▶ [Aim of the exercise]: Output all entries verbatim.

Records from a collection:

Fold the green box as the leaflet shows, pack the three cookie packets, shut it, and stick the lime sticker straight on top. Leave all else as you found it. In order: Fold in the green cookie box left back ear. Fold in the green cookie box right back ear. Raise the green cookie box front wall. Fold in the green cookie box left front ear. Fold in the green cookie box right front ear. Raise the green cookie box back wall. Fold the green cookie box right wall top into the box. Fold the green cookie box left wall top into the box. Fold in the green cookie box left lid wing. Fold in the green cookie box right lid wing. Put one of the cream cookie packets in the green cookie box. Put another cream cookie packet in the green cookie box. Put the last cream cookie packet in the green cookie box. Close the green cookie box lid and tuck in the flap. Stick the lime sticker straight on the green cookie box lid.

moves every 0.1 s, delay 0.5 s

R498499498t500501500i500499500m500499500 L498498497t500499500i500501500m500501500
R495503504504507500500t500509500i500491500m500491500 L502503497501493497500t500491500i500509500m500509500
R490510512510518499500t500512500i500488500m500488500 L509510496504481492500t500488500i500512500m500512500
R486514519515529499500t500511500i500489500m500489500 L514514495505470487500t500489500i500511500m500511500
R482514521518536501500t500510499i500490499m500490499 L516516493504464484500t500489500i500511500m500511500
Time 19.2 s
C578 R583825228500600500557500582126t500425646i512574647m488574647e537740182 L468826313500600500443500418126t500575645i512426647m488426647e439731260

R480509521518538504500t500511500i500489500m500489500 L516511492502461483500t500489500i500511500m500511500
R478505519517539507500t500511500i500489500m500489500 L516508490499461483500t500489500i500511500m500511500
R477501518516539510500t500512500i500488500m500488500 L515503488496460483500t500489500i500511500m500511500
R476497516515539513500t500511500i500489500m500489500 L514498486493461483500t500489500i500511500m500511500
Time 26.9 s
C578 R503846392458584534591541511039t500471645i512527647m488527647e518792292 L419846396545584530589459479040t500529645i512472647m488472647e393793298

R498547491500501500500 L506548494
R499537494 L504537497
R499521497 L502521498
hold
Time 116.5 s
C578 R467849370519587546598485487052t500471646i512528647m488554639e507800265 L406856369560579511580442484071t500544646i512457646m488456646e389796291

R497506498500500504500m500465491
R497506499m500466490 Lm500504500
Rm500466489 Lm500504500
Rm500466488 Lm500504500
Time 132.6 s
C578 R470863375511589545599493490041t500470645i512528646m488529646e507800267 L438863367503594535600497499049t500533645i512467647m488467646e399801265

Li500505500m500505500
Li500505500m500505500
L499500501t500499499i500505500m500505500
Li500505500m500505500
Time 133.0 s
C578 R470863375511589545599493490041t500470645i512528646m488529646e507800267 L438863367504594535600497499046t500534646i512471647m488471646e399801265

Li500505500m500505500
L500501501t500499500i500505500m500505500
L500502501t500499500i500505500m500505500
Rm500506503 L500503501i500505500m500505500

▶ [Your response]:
Fold the green box as the leaflet shows, pack the three cookie packets, shut it, and stick the lime sticker straight on top. Leave all else as you found it. In order: Fold in the green cookie box left back ear. Fold in the green cookie box right back ear. Raise the green cookie box front wall. Fold in the green cookie box left front ear. Fold in the green cookie box right front ear. Raise the green cookie box back wall. Fold the green cookie box right wall top into the box. Fold the green cookie box left wall top into the box. Fold in the green cookie box left lid wing. Fold in the green cookie box right lid wing. Put one of the cream cookie packets in the green cookie box. Put another cream cookie packet in the green cookie box. Put the last cream cookie packet in the green cookie box. Close the green cookie box lid and tuck in the flap. Stick the lime sticker straight on the green cookie box lid.

moves every 0.1 s, delay 0.5 s

R498499498t500501500i500499500m500499500 L498498497t500499500i500501500m500501500
R495503504504507500500t500509500i500491500m500491500 L502503497501493497500t500491500i500509500m500509500
R490510512510518499500t500512500i500488500m500488500 L509510496504481492500t500488500i500512500m500512500
R486514519515529499500t500511500i500489500m500489500 L514514495505470487500t500489500i500511500m500511500
R482514521518536501500t500510499i500490499m500490499 L516516493504464484500t500489500i500511500m500511500
Time 19.2 s
C578 R583825228500600500557500582126t500425646i512574647m488574647e537740182 L468826313500600500443500418126t500575645i512426647m488426647e439731260

R480509521518538504500t500511500i500489500m500489500 L516511492502461483500t500489500i500511500m500511500
R478505519517539507500t500511500i500489500m500489500 L516508490499461483500t500489500i500511500m500511500
R477501518516539510500t500512500i500488500m500488500 L515503488496460483500t500489500i500511500m500511500
R476497516515539513500t500511500i500489500m500489500 L514498486493461483500t500489500i500511500m500511500
Time 26.9 s
C578 R503846392458584534591541511039t500471645i512527647m488527647e518792292 L419846396545584530589459479040t500529645i512472647m488472647e393793298

R498547491500501500500 L506548494
R499537494 L504537497
R499521497 L502521498
hold
Time 116.5 s
C578 R467849370519587546598485487052t500471646i512528647m488554639e507800265 L406856369560579511580442484071t500544646i512457646m488456646e389796291

R497506498500500504500m500465491
R497506499m500466490 Lm500504500
Rm500466489 Lm500504500
Rm500466488 Lm500504500
Time 132.6 s
C578 R470863375511589545599493490041t500470645i512528646m488529646e507800267 L438863367503594535600497499049t500533645i512467647m488467646e399801265

Li500505500m500505500
Li500505500m500505500
L499500501t500499499i500505500m500505500
Li500505500m500505500
Time 133.0 s
C578 R470863375511589545599493490041t500470645i512528646m488529646e507800267 L438863367504594535600497499046t500534646i512471647m488471646e399801265

Li500505500m500505500
L500501501t500499500i500505500m500505500
L500502501t500499500i500505500m500505500
Rm500506503 L500503501i500505500m500505500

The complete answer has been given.